Score:6

RAID10 with 2 failed drives

bs flag

I have 4 disks in a raid10 array into a dell server. 2 drives are failed right now. The failed drives are not in the same group (1+2 and 3+4), drives failed are 2 and 3. The server is still running, but the array is degraded. I'm waiting the new drives to arrive.

What is the best way to replace drives? Can I replace both disks at the same time or it's better to rebuild the first group first then replace the other?

Russell McMahon avatar
in flag
You may know why the drives failed but, if not, I'd suggest a very careful analysis of the reasons. Based on my experience with standard commercial/retail drives, real-world lifetimes are typically 5 to 10 years, with some unfortunate lesser time failures. Two drive failures within a short period suggests a common cause. Maybe power supply issues, temperature, other environment.
Score:12
cn flag
  1. Make sure you have an up-to-date backup. If, for whatever reason, you don’t - start evacuating your data immediately! Don’t do it in parallel with the RAID rebuild as it puts more pressure on disks and instead of the streamline process you’ll get tons of random I/O killing performance. One you really need to get data somewhere ASAP.
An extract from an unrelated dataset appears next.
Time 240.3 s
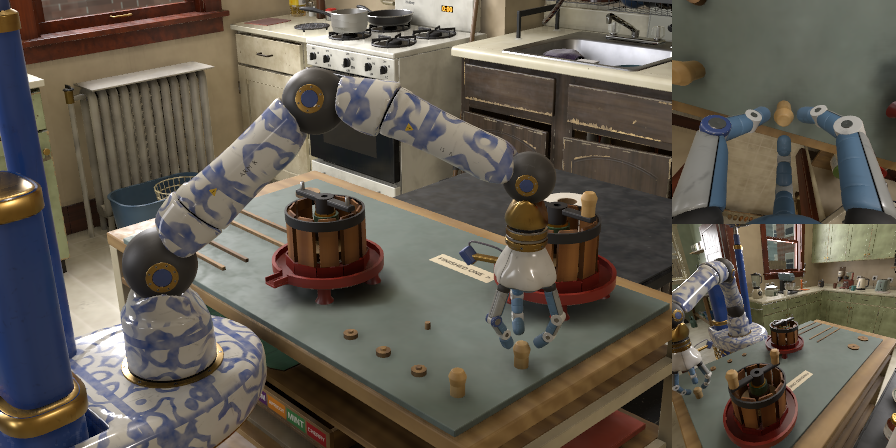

  2. Replace faulty disks one-by-one. Doing a parallel rebuild in this case is going to be slower actually, and it’s not what you want.

Hope this helped.

P.S. You’ve been exceptionally lucky already as disks didn’t fail within same RAID1 group. Don’t stretch your luck thin!

G1R0UARD avatar
bs flag
Yes I am very lucky. That is what I have in my head too Thanks!
Konrad Gajewski avatar
cl flag
Why on Earth is it going to be slower? Speed-wise, maybe, but you will be doing it in parallel, right? The desired result of a non-degraded array should be quicker when doing both at the same time.
Peter Cordes avatar
ke flag
Why would parallel rebuild be slower? RAID10 has two separate pairs of mirrors, so it's just two independent drive copies. Or are you talking about doing this in the presence of significant I/O load from the still-running system, so reads during that time can be satisfied from the one disk that isn't part of the rebuild, reducing seeks on the pair that's rebuilding? That would make sense.
ilkkachu avatar
us flag
@PeterCordes, wouldn't the disk that's not part of the rebuild have different data than the one sourcing the new drive? Otherwise it would be part of the rebuild process. So it can't help with reads targeting the rebuilding pair. (But would allow some reads to complete uncontested, not that I'm sure that helps in practice.) I also don't get why a parallel rebuild would be _slower_; at worst it should be the same speed, e.g. if the limiting factor isn't the disks but the controller. Doing it one pair at a time might let the first pair finish faster, but I'm not sure if that's too useful either.
Score:2
ru flag

Not sure about the PERC but I'd replace one drive at a time. Most likely the controller schedules two rebuilds and only runs one of them at a time anyway.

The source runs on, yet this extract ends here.